Microsoft Azure AI offerings landscape has been changing at a rapid pace. This change also leads to changes in the nomenclature which creates confusion among the developer community. One of the questions I have come across is the difference between Azure AI Foundry Project and Azure AI Foundry Hub Project. This article is an effort to provide clarity to this question.
Azure AI Foundry supports two types of projects: An Azure AI Foundry project and a Hub-Based project. To get a better understanding of the difference between Azure AI Foundry Project and Azure AI Hub Project, let us take a step back and get some historical perspective. Lets start with the following diagram.

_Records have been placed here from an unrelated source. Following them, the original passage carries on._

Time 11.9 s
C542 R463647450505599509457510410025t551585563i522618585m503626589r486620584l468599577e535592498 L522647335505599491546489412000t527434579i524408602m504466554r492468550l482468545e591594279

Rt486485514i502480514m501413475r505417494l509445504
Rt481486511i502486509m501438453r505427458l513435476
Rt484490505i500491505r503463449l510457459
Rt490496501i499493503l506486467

Fig 1: Relationship between Data Science, Machine Learning and AI
You might have come across this diagram before. AI is built on top of ML models. Hence there is an overlap between the toolset used for managing the lifecycle of AI and ML solutions. The same is true for Azure AI toolset as well.
The current Azure ML service (introduced around late 2018) provides a comprehensive, enterprise-ready platform for the entire ML lifecycle, supporting both visual no-code designers. Within this platform, the concept of a “hub” emerged as a foundational workspace for managing security, data access, and core configurations across multiple related projects.
In Azure AI Foundry, the concept of a hub is similarly employed. A Hub groups one or more projects under shared configurations (networking, identity, storage, policy) so that teams or departments can collaborate while inheriting the same enterprise controls.
There is no confusion until here. The confusion starts from the fact that the type of the project created under an AI Foundry resource is different from the project created under a Hub. This can be seen in the resource view in your Azure Portal. In addition to this the project created under Azure AI Foundry resource is not available to be added to a Hub.
The reason for this difference is the historical perspective described earlier. Hub is more of a legacy support carried from Azure machine learning studio. There is no clear strategy from Microsoft on how Hub as a feature will shape up in future foundry releases.
As of now, Azure AI Foundry Project is the recommended option by Microsoft for most of your AI solutions.
Let us understand the details of each project type to understand the difference in more detail.
Azure AI Foundry project
- Azure AI Foundry project is a container for access management, data upload, integration, testing, deployment, and monitoring. This lets you keep your work separated between use cases without needing to create extra Azure resources. Projects function as folders to group related work.
- Azure AI Foundry project is managed under an Azure AI Foundry resource. (Please refer to the article “Azure AI Foundry Overview” for more details in Azure AI Foundry Resource)
- You can create multiple AI Foundry projects on an existing AI Foundry resource to enable team collaboration and shared resource access including security, deployments, and connected tools.

Fig 2: Azure AI Foundry Project Organization
Azure AI Foundry Hub project
- An Azure AI Foundry Hub project is managed under an Azure AI Hub resource. The hub defines the overall boundary for that project’s activities.
- The “Hub Project” was necessary as a bridge to existing or specialized Azure Machine Learning capabilities while Microsoft developed the more integrated, application-centric “Foundry Project” as its go-to platform for general generative AI development
- Hub projects can be used in Azure AI Foundry and Azure Machine Learning studio.
- Azure AI Hub is required for selected use cases. Some of these use cases are Model Fine Tuning, Model Evaluation and Prompt Flow
- Hubs and Projects are containers for project organization. The AI Hub project still requires a connection to the Azure AI Foundry resource to access core AI capabilities and deployed models.

Fig 3: Azure AI Foundry Hub Project Organization
Which type of project do I need?
In general, you should use an Azure AI Foundry project if you are looking to build agents or work with models.
Use a hub-based project when you need features that are not available in an Azure AI Foundry project. See the following table for more on feature availability.

Fig 4: Which project to use when
Azure AI environment is changing at a fast pace and hence it is advisable to check the latest documentation for the most up-to-date offerings.